Don’t get me started

What is wrong with how public education is structured for kids?

I don’t know where to start with this question.  The original structure of the school day was devised to prepare people for factory work–hence the length of the subject periods, regular breaks, that sort of thing.  Accordingly, as a teacher I had to schedule a certain number of MINUTES PER DAY for Language Arts, Mathematics, Science, et cetera.  Nevermind that good investigations, projects, and discussions do NOT conform to those sorts of timeframes, and that it is much more engaging and meaningful to learn to read through the arts or social studies…or learn to write and do math in order to complete scientific explorations.  The results of segregated subjects and truncated work times are often superficial and interfere with real learning.  How can we ever go deep in any particular direction?

About a decade ago, a study (the TIMMS report) revealed that in Japanese schools, 9 and 10-year-olds were exposed to an average of four topics in mathematics over the course of an entire YEAR of instruction.  That means that children might spend months exploring fractions in a meaningful and comprehensive way.  Furthermore, teachers had release time on a daily basis to plan together and discuss how to reach children who might be struggling, as well as those who needed more of a challenge.  What a concept–teachers could work together to hone their skills.  In contrast, a fourth grader in U.S. schools was expected to cover 35 or 40 topics in the same amount of time, and there was NO paid time to collaborate with colleagues.  Here’s your teaching guide, buddy.  Sink or swim. Oof.  There is nothing lonelier than the first year of teaching.

To top it off, No Child Left Behind forced us to focus an egregious amount of our time and energy on TEST TAKING, particularly in “at-risk” schools.  I was told to throw out most subjects and focus on the very basics of language arts and math.  Seriously.  Oh well.  Funding had already been cut for all of the “extras” anyway: art, music, physical education went by the wayside.  What is the goal here?  Test-taking drones?  To be clear, visual, performing arts, P.E. are all still included in the state standards, they just are not supported by funding, resources, teacher training programs and personnel.  And no one is thinking about your school’s play or integrated visual arts projects when they peruse the standardized test scores in the paper.

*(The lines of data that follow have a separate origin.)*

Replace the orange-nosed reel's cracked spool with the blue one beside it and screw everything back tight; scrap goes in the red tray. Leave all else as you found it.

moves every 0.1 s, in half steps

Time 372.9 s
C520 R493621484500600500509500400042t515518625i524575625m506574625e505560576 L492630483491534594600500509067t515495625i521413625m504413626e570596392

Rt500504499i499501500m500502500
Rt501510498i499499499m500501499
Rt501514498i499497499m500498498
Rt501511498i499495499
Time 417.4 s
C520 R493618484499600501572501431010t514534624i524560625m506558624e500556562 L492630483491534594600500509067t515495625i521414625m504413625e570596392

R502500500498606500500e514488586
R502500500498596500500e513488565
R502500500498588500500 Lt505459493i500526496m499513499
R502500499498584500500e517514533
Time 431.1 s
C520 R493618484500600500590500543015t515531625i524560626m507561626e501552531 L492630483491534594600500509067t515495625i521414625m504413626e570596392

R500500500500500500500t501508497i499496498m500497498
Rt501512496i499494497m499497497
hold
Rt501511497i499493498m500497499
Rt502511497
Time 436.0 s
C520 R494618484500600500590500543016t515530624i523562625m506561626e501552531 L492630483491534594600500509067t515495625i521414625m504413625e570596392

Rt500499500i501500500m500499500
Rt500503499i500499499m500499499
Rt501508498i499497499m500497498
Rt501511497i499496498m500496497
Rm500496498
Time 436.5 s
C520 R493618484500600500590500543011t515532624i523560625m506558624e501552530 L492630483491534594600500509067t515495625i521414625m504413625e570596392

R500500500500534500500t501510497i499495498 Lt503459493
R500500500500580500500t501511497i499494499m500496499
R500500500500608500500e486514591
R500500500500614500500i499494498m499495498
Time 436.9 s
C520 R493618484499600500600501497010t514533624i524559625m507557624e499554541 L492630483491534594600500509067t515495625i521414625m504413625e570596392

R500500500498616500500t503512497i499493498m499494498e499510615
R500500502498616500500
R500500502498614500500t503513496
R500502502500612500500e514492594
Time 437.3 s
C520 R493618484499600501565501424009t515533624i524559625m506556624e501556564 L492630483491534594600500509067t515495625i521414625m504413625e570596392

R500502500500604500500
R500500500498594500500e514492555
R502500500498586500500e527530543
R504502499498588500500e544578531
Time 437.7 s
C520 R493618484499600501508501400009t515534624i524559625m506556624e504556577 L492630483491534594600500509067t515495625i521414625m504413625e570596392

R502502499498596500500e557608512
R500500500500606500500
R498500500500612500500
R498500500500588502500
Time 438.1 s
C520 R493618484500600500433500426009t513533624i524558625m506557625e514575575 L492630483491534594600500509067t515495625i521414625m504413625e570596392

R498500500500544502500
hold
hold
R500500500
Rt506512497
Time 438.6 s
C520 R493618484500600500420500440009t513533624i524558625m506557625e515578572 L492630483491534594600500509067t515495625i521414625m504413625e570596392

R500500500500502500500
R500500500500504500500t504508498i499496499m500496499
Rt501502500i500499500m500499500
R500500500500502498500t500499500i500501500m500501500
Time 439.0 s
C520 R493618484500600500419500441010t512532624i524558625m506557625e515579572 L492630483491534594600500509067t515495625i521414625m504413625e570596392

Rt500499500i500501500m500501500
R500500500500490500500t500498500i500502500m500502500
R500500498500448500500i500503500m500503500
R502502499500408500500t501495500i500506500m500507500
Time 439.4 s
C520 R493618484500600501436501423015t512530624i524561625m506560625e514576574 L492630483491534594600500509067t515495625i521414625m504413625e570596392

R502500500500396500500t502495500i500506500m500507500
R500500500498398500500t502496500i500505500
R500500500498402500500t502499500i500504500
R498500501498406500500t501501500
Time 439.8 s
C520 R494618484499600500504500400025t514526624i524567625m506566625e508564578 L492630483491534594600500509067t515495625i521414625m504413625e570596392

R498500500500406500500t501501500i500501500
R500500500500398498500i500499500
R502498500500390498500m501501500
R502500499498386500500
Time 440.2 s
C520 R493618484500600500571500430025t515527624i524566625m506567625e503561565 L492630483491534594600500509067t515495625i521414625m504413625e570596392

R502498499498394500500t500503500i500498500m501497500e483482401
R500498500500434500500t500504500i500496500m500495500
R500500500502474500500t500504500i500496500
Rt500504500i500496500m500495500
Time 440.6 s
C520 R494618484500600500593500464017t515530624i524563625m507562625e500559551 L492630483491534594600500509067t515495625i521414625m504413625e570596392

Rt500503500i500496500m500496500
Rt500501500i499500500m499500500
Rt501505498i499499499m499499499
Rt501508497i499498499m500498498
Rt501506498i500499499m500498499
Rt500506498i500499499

To make matters worse, every few years the textbook industry fuels an overhaul and we have to introduce a new math or language arts curriculum:  buy all new texts and supporting materials, get new training, and then, just as we start to reach proficiency with any particular set of materials, we start over with new ones.  Furthermore, the pendulum swings wildly between the pedagogy du jour, when the most obvious truth is that not all children learn by the same mechanism, and we need an approach which addresses many different learning styles.

A friend of mine–a teacher and a scientist–mentioned to me that the way we teach science is all backwards.  “To prepare students to be scientists,”  he mused, “we need to set out questions without knowing the answers.  THAT’S what science in the world is all about.  Pose the questions–better yet, solicit the questions–and investigate together.”  Nevermind, if we set aside time for science, we won’t meet the API goals for this year anyway.